Chappell Mary, Watkins Deborah, Sanderson Alice, di Ruffano Lavinia Ferrante, Miller Paul, Fewster Hariet, Fitzgerald Anita, Edwards Mary, McCool Rachael
York Health Economics Consortium, Innovation Way University of York York UK.
Cochrane Evid Synth Methods. 2025 Jan 16;3(1):e70016. doi: 10.1002/cesm.70016. eCollection 2025 Jan.
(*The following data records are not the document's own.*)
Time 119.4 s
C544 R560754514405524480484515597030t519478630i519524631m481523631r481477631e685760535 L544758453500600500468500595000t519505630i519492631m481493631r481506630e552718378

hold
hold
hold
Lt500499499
Interventional single-arm trials (SATs) are increasingly being used as evidence, despite a lack of agreement on their validity and where they should sit in the hierarchy of evidence. We conducted a meta-epidemiological study to investigate whether there are systematic differences in outcomes and levels of between-study heterogeneity for SATs compared with their observational counterpart, single-arm cohort studies.
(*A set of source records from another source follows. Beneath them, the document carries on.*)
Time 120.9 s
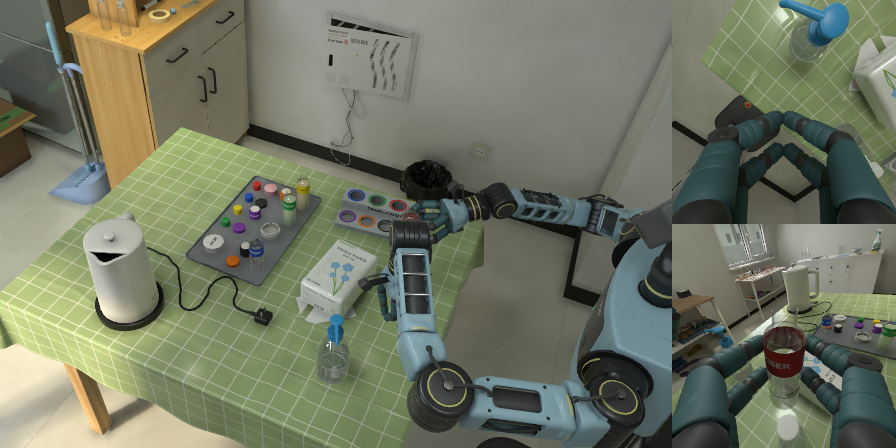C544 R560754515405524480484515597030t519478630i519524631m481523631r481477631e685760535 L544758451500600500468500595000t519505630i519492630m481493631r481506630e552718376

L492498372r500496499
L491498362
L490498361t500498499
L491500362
We identified systematic reviews (SRs) of pharmacological interventions, published in 2023, that included both interventional and observational single-arm studies. For each SR, subgroup meta-analysis of dichotomous outcomes was conducted for included SATs and single-arm cohort studies to assess effect sizes, levels of heterogeneity and between group differences. In a sensitivity analysis, clinically heterogeneous primary studies were removed and analyses re-run.
66 SRs contained single-arm studies, of which 13 reported meta-analyses of dichotomous efficacy outcomes. There was no overall risk difference for SATs compared with single-arm cohort studies (risk difference: -0.020, 95% CI: -0.092 to 0.052, = 0.59). In the sensitivity analysis, there was a tendency to higher effect for single-arm cohort studies, but no significant difference (risk difference: -0.071, 95% CI: -0.161, 0.019, = 0.12). There were high levels of between-study heterogeneity within both SATs (median; range : 54.8; 11.3-91.0) and single-arm cohorts (median; range : 77.2; 0-94.7) and heterogeneity remained high in the sensitivity analysis.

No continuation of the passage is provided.